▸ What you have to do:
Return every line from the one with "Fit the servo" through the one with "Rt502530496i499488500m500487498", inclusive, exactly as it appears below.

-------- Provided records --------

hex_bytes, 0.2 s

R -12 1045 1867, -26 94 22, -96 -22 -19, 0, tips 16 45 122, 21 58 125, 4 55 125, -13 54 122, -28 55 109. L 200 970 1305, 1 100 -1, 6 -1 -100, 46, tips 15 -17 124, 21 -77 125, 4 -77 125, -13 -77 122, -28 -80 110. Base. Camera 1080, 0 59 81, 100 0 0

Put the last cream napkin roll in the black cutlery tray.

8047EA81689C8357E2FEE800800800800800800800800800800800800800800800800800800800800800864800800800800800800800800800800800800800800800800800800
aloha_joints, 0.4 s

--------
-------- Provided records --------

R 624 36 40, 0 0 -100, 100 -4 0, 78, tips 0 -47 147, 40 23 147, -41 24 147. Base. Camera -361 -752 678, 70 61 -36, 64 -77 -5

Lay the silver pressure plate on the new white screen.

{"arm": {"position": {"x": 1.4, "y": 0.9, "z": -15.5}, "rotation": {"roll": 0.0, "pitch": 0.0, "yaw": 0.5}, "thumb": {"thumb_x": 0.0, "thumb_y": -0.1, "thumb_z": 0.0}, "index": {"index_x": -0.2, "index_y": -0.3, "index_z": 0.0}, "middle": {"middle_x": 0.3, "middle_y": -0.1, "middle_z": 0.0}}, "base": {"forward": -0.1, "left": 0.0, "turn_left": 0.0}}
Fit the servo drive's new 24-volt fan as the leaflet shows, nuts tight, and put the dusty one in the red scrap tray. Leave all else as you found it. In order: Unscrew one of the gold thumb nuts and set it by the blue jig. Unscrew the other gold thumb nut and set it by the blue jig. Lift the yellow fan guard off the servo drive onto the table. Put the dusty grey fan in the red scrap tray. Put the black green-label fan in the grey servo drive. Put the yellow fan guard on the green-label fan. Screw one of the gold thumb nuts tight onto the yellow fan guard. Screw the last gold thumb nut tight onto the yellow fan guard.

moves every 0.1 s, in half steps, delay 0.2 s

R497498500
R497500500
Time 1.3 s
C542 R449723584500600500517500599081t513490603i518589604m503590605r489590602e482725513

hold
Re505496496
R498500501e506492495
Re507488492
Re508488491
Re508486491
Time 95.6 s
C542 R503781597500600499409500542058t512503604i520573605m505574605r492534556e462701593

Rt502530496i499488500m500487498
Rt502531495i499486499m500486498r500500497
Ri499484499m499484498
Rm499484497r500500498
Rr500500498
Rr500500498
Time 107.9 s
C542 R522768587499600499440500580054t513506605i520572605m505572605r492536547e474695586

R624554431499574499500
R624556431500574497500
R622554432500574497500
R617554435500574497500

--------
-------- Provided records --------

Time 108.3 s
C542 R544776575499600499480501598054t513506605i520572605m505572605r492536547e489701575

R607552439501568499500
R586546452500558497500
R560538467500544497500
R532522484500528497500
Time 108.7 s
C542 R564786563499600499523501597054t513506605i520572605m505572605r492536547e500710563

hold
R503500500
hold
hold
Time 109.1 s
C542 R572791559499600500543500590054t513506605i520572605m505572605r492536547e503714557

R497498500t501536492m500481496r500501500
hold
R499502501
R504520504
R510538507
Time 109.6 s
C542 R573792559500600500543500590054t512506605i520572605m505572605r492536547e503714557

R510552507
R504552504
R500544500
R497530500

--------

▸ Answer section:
Fit the servo drive's new 24-volt fan as the leaflet shows, nuts tight, and put the dusty one in the red scrap tray. Leave all else as you found it. In order: Unscrew one of the gold thumb nuts and set it by the blue jig. Unscrew the other gold thumb nut and set it by the blue jig. Lift the yellow fan guard off the servo drive onto the table. Put the dusty grey fan in the red scrap tray. Put the black green-label fan in the grey servo drive. Put the yellow fan guard on the green-label fan. Screw one of the gold thumb nuts tight onto the yellow fan guard. Screw the last gold thumb nut tight onto the yellow fan guard.

moves every 0.1 s, in half steps, delay 0.2 s

R497498500
R497500500
Time 1.3 s
C542 R449723584500600500517500599081t513490603i518589604m503590605r489590602e482725513

hold
Re505496496
R498500501e506492495
Re507488492
Re508488491
Re508486491
Time 95.6 s
C542 R503781597500600499409500542058t512503604i520573605m505574605r492534556e462701593

Rt502530496i499488500m500487498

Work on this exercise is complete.